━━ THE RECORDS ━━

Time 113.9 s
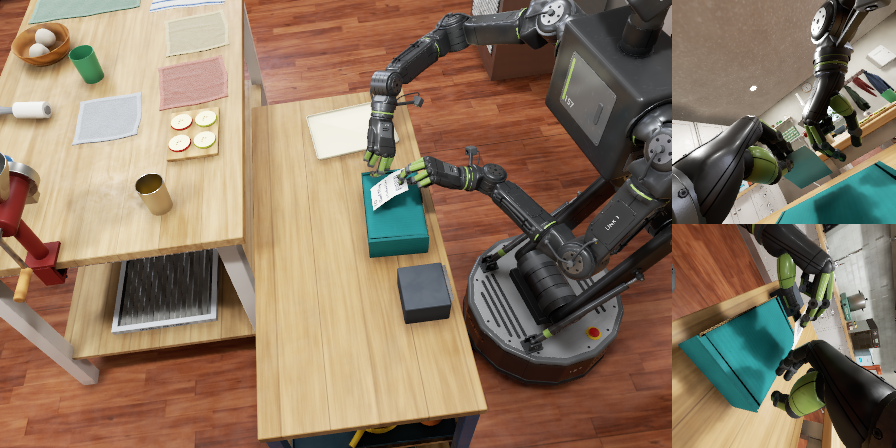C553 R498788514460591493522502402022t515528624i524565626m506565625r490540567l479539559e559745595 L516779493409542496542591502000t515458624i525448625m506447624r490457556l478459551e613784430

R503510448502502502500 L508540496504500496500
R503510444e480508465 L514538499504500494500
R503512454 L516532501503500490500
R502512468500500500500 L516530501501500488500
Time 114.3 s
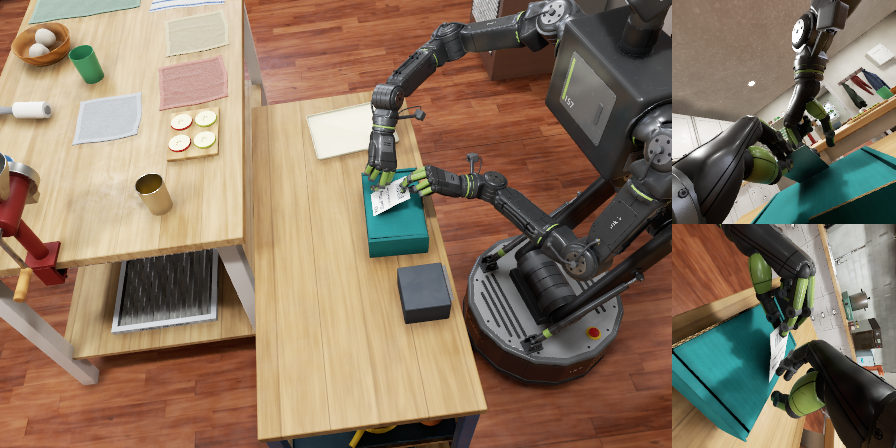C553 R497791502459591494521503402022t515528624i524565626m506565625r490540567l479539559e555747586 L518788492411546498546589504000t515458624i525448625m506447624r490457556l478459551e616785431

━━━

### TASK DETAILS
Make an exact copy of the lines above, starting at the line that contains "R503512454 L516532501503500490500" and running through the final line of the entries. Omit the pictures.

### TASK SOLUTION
R503512454 L516532501503500490500
R502512468500500500500 L516530501501500488500
Time 114.3 s
C553 R497791502459591494521503402022t515528624i524565626m506565625r490540567l479539559e555747586 L518788492411546498546589504000t515458624i525448625m506447624r490457556l478459551e616785431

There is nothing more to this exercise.